The eclipse was all it was supposed to be…. exciting and dark. Even if it was only 75% here (New York). The glasses we wore were seriously weird. I kept thinking I was looking at the moon when I was actually looking at the sun, but through the glasses. I cant wait for the next one. It’s only seven years and it’s possible that I might make it. Almost as exciting as the eclipse were the crowds that gathered. In New York City it was a cloudy day. But every street corner was peopled with folks in the dark goggles who cheered everytime the the sun tried to sneak past the moon. It was as if there were a little community of people on every corner all chatting about what was about to happen. It was such a relief to have a break from all the noise on the news.
Yesterday David mentioned something about a goober. Is a goober like a booger I asked? No, he said. Well, is a goober what you spit from your mouth as opposed to a booger, which you snort from your nose. Yes, it is a little gross but how did the booger and the goober come to be.

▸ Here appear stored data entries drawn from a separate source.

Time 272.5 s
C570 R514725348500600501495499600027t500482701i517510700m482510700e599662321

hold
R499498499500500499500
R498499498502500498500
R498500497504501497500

Supposedly the goober is a peanut. Have you ever substituted goober for peanut. Needless to say, it’s southern. Also southern is the booger which is defined as dried muscus but used in a sentence it has nothing to do with snot. Here’s the way the dictionary used it; “That shark was a mean-looking booger.” “Paddle the little booger and send him home.” OK, so then snot is supposedly an synonym for booger but used in a sentence it is “a disrespectful or supercilious person.”

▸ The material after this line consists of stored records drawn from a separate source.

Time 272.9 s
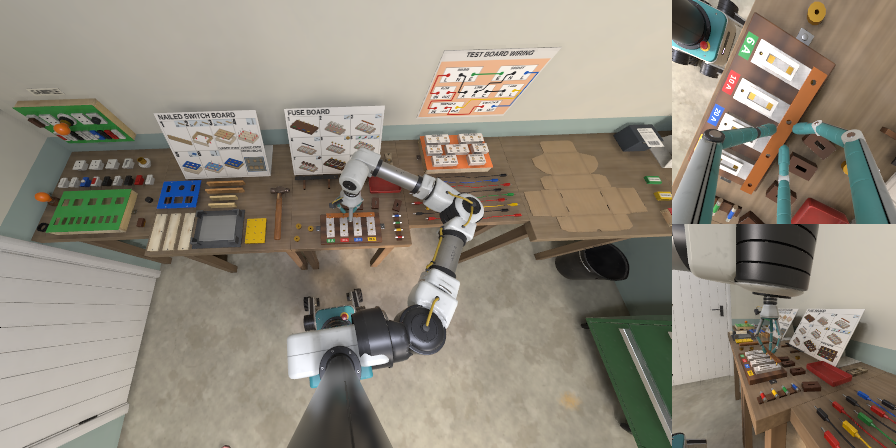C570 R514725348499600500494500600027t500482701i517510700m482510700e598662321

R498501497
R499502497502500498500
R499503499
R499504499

Anyway, having answered that question we can get on with much more important information. You think I’m going to talk about Trump but you are incorrect. As many of you know I listen to books on CD. Many of the books I enjoy are by Southern authors and take place in the South. There is nothing as colorful a Southern woman dressing down someone who has been offensive and making them feel as though the conversation has been a compliment. Anyway, having been at the receiving end of one of these conversations the ability to manipulate the rhetoric is wondrous, or something close to that.
So let’s pause for a moment on the disaster that has become the United States Department of State, which didn’t start out so great. It is a nightmare of a bureaucracy. Trump does not understand how the government works. As a consequence, he not filled Senate confirmed diplomatic positions. He talks about increasing diplomatic responsibility without having diplomats to carry out the work. Confirmations take a long time, so who knows if there will ever be enough people in those positions. And speaking of troop increases (I think we were), in case you didn’t notice, all the people making these decisions —- making Trump policy decisions, are old white men. Is there any reason why anyone, except old white men, should feel good about this? I’ll give that a big fat NO! It’s like we have jumped back to 1950, where people didn’t know about drinking and smoking when you were pregnant, dangers to the environment if you didn’t have regulations, human rights — all the human rights, and common dignity, the importance of a moral core, and women not belonging at the decision making table.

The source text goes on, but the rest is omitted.